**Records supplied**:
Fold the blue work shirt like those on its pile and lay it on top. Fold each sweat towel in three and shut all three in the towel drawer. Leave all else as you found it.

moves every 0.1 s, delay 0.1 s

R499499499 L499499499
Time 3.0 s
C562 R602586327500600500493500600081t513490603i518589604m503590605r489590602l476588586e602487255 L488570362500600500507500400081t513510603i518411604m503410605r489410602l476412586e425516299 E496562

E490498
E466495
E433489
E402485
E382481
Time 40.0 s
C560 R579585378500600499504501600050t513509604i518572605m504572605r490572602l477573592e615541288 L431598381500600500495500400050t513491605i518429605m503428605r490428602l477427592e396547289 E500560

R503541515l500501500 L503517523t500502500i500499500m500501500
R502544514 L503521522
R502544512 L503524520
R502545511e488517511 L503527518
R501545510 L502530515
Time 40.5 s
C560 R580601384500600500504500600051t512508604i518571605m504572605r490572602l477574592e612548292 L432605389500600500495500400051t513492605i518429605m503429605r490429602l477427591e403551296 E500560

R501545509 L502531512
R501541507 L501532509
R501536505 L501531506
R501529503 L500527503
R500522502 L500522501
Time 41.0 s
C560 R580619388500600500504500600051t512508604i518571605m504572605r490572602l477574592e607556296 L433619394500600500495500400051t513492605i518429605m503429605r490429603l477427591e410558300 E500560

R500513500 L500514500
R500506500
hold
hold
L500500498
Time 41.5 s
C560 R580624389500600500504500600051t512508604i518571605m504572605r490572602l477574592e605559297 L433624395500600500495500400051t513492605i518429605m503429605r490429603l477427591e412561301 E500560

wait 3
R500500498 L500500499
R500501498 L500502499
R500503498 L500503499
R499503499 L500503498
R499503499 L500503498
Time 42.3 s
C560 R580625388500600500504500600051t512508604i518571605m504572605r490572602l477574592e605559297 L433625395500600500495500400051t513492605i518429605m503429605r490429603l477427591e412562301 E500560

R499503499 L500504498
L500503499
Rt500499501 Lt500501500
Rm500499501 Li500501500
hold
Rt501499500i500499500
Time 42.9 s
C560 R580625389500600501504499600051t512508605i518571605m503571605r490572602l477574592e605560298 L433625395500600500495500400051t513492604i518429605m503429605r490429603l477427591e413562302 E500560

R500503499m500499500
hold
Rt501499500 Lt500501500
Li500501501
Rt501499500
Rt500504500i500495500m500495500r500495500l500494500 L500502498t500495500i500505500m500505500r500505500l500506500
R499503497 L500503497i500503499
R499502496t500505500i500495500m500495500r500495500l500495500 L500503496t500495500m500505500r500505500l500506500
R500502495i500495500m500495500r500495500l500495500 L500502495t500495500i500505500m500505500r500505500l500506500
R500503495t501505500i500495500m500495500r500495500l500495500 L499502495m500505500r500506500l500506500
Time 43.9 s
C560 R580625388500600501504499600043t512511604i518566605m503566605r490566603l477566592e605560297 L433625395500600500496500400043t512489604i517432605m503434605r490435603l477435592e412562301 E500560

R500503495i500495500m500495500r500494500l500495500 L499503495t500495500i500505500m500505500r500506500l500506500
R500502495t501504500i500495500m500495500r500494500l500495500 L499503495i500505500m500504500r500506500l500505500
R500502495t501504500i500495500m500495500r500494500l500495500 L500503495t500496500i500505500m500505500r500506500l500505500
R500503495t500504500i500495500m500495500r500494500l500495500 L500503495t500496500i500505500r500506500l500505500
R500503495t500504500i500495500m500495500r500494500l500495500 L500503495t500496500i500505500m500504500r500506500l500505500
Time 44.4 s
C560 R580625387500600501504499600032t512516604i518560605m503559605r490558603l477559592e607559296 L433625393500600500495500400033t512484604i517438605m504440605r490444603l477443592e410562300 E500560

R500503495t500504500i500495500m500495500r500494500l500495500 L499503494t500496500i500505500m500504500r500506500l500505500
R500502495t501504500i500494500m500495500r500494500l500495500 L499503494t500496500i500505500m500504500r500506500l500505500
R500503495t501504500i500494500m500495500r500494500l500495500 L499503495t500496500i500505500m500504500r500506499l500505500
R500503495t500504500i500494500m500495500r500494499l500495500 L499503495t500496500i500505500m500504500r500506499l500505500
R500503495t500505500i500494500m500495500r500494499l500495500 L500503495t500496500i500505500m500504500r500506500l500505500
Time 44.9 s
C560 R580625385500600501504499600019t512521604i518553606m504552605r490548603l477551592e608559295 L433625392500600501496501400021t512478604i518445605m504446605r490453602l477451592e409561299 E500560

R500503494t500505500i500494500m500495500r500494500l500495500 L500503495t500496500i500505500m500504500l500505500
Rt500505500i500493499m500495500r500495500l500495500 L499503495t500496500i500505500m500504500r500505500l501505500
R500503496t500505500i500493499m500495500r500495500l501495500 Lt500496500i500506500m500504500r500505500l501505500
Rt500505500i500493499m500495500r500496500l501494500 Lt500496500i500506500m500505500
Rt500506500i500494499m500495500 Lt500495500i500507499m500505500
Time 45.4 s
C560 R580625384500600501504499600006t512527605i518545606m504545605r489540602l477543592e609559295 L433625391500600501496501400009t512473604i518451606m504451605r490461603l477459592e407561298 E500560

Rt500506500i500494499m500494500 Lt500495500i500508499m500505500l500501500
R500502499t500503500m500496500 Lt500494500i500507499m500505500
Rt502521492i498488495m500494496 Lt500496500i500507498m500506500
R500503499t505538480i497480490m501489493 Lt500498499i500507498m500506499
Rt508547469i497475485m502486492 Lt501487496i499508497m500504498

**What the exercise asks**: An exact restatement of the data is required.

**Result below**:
Fold the blue work shirt like those on its pile and lay it on top. Fold each sweat towel in three and shut all three in the towel drawer. Leave all else as you found it.

moves every 0.1 s, delay 0.1 s

R499499499 L499499499
Time 3.0 s
C562 R602586327500600500493500600081t513490603i518589604m503590605r489590602l476588586e602487255 L488570362500600500507500400081t513510603i518411604m503410605r489410602l476412586e425516299 E496562

E490498
E466495
E433489
E402485
E382481
Time 40.0 s
C560 R579585378500600499504501600050t513509604i518572605m504572605r490572602l477573592e615541288 L431598381500600500495500400050t513491605i518429605m503428605r490428602l477427592e396547289 E500560

R503541515l500501500 L503517523t500502500i500499500m500501500
R502544514 L503521522
R502544512 L503524520
R502545511e488517511 L503527518
R501545510 L502530515
Time 40.5 s
C560 R580601384500600500504500600051t512508604i518571605m504572605r490572602l477574592e612548292 L432605389500600500495500400051t513492605i518429605m503429605r490429602l477427591e403551296 E500560

R501545509 L502531512
R501541507 L501532509
R501536505 L501531506
R501529503 L500527503
R500522502 L500522501
Time 41.0 s
C560 R580619388500600500504500600051t512508604i518571605m504572605r490572602l477574592e607556296 L433619394500600500495500400051t513492605i518429605m503429605r490429603l477427591e410558300 E500560

R500513500 L500514500
R500506500
hold
hold
L500500498
Time 41.5 s
C560 R580624389500600500504500600051t512508604i518571605m504572605r490572602l477574592e605559297 L433624395500600500495500400051t513492605i518429605m503429605r490429603l477427591e412561301 E500560

wait 3
R500500498 L500500499
R500501498 L500502499
R500503498 L500503499
R499503499 L500503498
R499503499 L500503498
Time 42.3 s
C560 R580625388500600500504500600051t512508604i518571605m504572605r490572602l477574592e605559297 L433625395500600500495500400051t513492605i518429605m503429605r490429603l477427591e412562301 E500560

R499503499 L500504498
L500503499
Rt500499501 Lt500501500
Rm500499501 Li500501500
hold
Rt501499500i500499500
Time 42.9 s
C560 R580625389500600501504499600051t512508605i518571605m503571605r490572602l477574592e605560298 L433625395500600500495500400051t513492604i518429605m503429605r490429603l477427591e413562302 E500560

R500503499m500499500
hold
Rt501499500 Lt500501500
Li500501501
Rt501499500
Rt500504500i500495500m500495500r500495500l500494500 L500502498t500495500i500505500m500505500r500505500l500506500
R499503497 L500503497i500503499
R499502496t500505500i500495500m500495500r500495500l500495500 L500503496t500495500m500505500r500505500l500506500
R500502495i500495500m500495500r500495500l500495500 L500502495t500495500i500505500m500505500r500505500l500506500
R500503495t501505500i500495500m500495500r500495500l500495500 L499502495m500505500r500506500l500506500
Time 43.9 s
C560 R580625388500600501504499600043t512511604i518566605m503566605r490566603l477566592e605560297 L433625395500600500496500400043t512489604i517432605m503434605r490435603l477435592e412562301 E500560

R500503495i500495500m500495500r500494500l500495500 L499503495t500495500i500505500m500505500r500506500l500506500
R500502495t501504500i500495500m500495500r500494500l500495500 L499503495i500505500m500504500r500506500l500505500
R500502495t501504500i500495500m500495500r500494500l500495500 L500503495t500496500i500505500m500505500r500506500l500505500
R500503495t500504500i500495500m500495500r500494500l500495500 L500503495t500496500i500505500r500506500l500505500
R500503495t500504500i500495500m500495500r500494500l500495500 L500503495t500496500i500505500m500504500r500506500l500505500
Time 44.4 s
C560 R580625387500600501504499600032t512516604i518560605m503559605r490558603l477559592e607559296 L433625393500600500495500400033t512484604i517438605m504440605r490444603l477443592e410562300 E500560

R500503495t500504500i500495500m500495500r500494500l500495500 L499503494t500496500i500505500m500504500r500506500l500505500
R500502495t501504500i500494500m500495500r500494500l500495500 L499503494t500496500i500505500m500504500r500506500l500505500
R500503495t501504500i500494500m500495500r500494500l500495500 L499503495t500496500i500505500m500504500r500506499l500505500
R500503495t500504500i500494500m500495500r500494499l500495500 L499503495t500496500i500505500m500504500r500506499l500505500
R500503495t500505500i500494500m500495500r500494499l500495500 L500503495t500496500i500505500m500504500r500506500l500505500
Time 44.9 s
C560 R580625385500600501504499600019t512521604i518553606m504552605r490548603l477551592e608559295 L433625392500600501496501400021t512478604i518445605m504446605r490453602l477451592e409561299 E500560

R500503494t500505500i500494500m500495500r500494500l500495500 L500503495t500496500i500505500m500504500l500505500
Rt500505500i500493499m500495500r500495500l500495500 L499503495t500496500i500505500m500504500r500505500l501505500
R500503496t500505500i500493499m500495500r500495500l501495500 Lt500496500i500506500m500504500r500505500l501505500
Rt500505500i500493499m500495500r500496500l501494500 Lt500496500i500506500m500505500
Rt500506500i500494499m500495500 Lt500495500i500507499m500505500
Time 45.4 s
C560 R580625384500600501504499600006t512527605i518545606m504545605r489540602l477543592e609559295 L433625391500600501496501400009t512473604i518451606m504451605r490461603l477459592e407561298 E500560

Rt500506500i500494499m500494500 Lt500495500i500508499m500505500l500501500
R500502499t500503500m500496500 Lt500494500i500507499m500505500
Rt502521492i498488495m500494496 Lt500496500i500507498m500506500
R500503499t505538480i497480490m501489493 Lt500498499i500507498m500506499
Rt508547469i497475485m502486492 Lt501487496i499508497m500504498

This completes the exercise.